July 26,2018

Press Contact:

Rachel McCleery (202) 224-4515

Wyden Statement on Treasury and IRS Nominees, Administration Stonewalling, and Dark Money

As Prepared for Delivery

The Finance Committee meets this morning to consider the nominations of Justin Muzinich to be deputy secretary of the Treasury and Michael Desmond to be chief counsel at IRS. I’ll begin my remarks with this:

This committee is facing levels of stonewalling from the administration on letters and policy issues that I never expected I’d see. We’d get similar answers from the Treasury if we posed our questions to the statue of Alexander Hamilton outside department headquarters. And it goes back to Secretary Mnuchin’s very first appearance before this committee. I asked that he work with me to crack down on the abuse of shell companies, a magnet for all manner of shadowy, illicit conduct. He told me the Treasury would get right on it. But a year and a half have passed, and it’s business as usual at the Treasury on shell companies. And let’s be clear, this wasn’t some wacky proposition out of left field. I wrote a bill on this issue with Senator Rubio, a Republican.

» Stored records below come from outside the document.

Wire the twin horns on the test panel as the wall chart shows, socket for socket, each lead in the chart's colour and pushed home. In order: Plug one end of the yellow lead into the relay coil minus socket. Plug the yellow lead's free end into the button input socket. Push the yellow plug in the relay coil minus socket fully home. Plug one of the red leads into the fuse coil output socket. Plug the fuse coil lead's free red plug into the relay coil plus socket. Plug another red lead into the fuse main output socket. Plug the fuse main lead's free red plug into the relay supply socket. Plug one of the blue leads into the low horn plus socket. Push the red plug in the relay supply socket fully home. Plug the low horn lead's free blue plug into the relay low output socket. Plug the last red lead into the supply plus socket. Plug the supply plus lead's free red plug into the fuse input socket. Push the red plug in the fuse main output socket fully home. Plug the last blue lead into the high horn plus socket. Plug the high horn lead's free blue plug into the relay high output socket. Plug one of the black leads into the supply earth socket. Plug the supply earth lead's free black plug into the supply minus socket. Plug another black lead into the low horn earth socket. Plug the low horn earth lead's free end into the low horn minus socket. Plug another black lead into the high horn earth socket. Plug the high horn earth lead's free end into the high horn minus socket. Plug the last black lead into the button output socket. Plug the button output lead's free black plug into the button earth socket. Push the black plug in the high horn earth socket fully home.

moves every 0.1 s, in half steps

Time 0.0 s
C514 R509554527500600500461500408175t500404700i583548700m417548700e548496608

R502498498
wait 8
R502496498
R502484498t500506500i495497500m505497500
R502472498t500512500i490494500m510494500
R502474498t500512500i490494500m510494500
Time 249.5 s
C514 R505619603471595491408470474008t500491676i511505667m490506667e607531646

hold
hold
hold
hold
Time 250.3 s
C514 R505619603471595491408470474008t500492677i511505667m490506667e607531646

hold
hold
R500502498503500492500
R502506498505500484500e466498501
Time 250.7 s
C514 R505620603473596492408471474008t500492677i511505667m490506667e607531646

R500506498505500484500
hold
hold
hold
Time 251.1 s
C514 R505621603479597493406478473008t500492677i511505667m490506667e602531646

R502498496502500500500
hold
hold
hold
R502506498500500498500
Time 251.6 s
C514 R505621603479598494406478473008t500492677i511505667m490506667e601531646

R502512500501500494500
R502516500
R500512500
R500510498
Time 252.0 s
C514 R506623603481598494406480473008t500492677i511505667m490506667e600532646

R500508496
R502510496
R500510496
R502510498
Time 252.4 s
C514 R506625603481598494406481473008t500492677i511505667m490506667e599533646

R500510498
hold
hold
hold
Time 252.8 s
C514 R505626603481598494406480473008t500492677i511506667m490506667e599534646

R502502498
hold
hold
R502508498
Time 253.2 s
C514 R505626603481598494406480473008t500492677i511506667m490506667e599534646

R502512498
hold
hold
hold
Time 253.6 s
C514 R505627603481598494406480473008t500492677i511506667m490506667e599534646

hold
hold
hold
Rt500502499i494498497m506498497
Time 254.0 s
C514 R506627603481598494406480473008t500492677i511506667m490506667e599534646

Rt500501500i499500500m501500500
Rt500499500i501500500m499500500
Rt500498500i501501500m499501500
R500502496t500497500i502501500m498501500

Today we’ll ask Mr. Muzinich what he will do to end this Treasury stonewalling if he’s confirmed. He told me in our meeting earlier this week that he’d simply be a “building manager” as deputy secretary. But based on the glowing quotes in the newspapers from Treasury officials praising his financial expertise and previewing his expansive role on tax policy, debt management and more, it’s clear people in the building have a different perspective. Their accounts suggest that calling Mr. Muzinich the “building manager” is a little like saying an NBA all-star will be a nice roleplayer off the bench. It’s clear he’s the secretary’s right-hand man, and that’s why we expect answers on how he’s going to fix these long-running problems.

Bottom line on the stonewalling issue: Committee members and I aren’t firing off nasty-grams demanding the resignation of everybody who’s ever come within 25 feet of Paul Manafort. We’re not asking for anybody’s high school diaries. This committee is attempting to pursue information that’s key to uncovering corruption and protecting our democracy from foreign interference.

That includes working to determine the extent of the relationship between Alexander Torshin, a Russian national with close ties to Putin, and the NRA. It includes a request for information that would help determine the extent of Michael Cohen’s influence-peddling.  And because the president refuses to release his tax returns, it includes a request for information that would help shed light on questionable Trump real estate deals with Russian individuals. The list goes on from there.

At some point, this ceases to be a case of Treasury being slow to respond, and it looks more like actively abetting the coverup of corruption and illegal activity.

This committee also needs to know whether Mr. Muzinich agrees with the recent decision to open the floodgates to more dark money in our politics. This was a tax-policy change, and Mr. Muzinich says he’s a tax-policy guy. You can try to downplay the significance of this decision, and you can try to spin it as a harmless policy update. But here’s my view: If your dark money policy gives oligarchs in Moscow reason to throw back celebratory vodkas, and if their friends at the NRA have a green light to flood the airwaves with even more election secrecy, you made the wrong call. Last Monday night, the Trump administration wrested even more control of our democracy from the hands of American citizens.

Furthermore, if the Trump White House is ordering hasty changes to tax administration policies without public debate in ways that threaten the legitimacy of our elections, are those changes going to stand? After all, Mr. Desmond, as IRS chief counsel, will be responsible for carrying out this decision, and any proposed changes to IRS rules will have to go through him. Mr. Desmond must demonstrate to this committee that he will remain independent and unswayed by political pressure from the Trump White House on this and other issues.

In closing, there’s one final tax policy issue to discuss. A year ago, the Treasury Department and Republicans in Congress made it clear they didn’t want to work on tax reform in a bipartisan way. Now Americans are learning there’s a NEW effort to update the partisan tax playbook with another plan that will benefit the wealthy. The House is already working on it, apparently uninterested in learning from the mistakes they made the first time around.

The Trump tax law has been in place for months, and the quarterly numbers from the Bureau of Labor Statistics show real wages fell over the first half of this year. Now it’s looking like Trump tax cut 2.0 is going to be yet another massive windfall for high-flyers. Even more goodies for the most fortunate while typical families are having a harder time making ends meet.

It’s another plan that does nothing to resolve the fact that our tax code is split in two: There’s one strict, punishing set of rules for factory workers and cops on the beat, and another loose set of rules that allow high-flyers to pay what they want, when they want.

Going down the partisan road yet again makes it harder for this committee and the Congress to return to a point where bipartisanship on taxes is possible. So I’ll have questions for Mr. Muzinich on that issue today as well.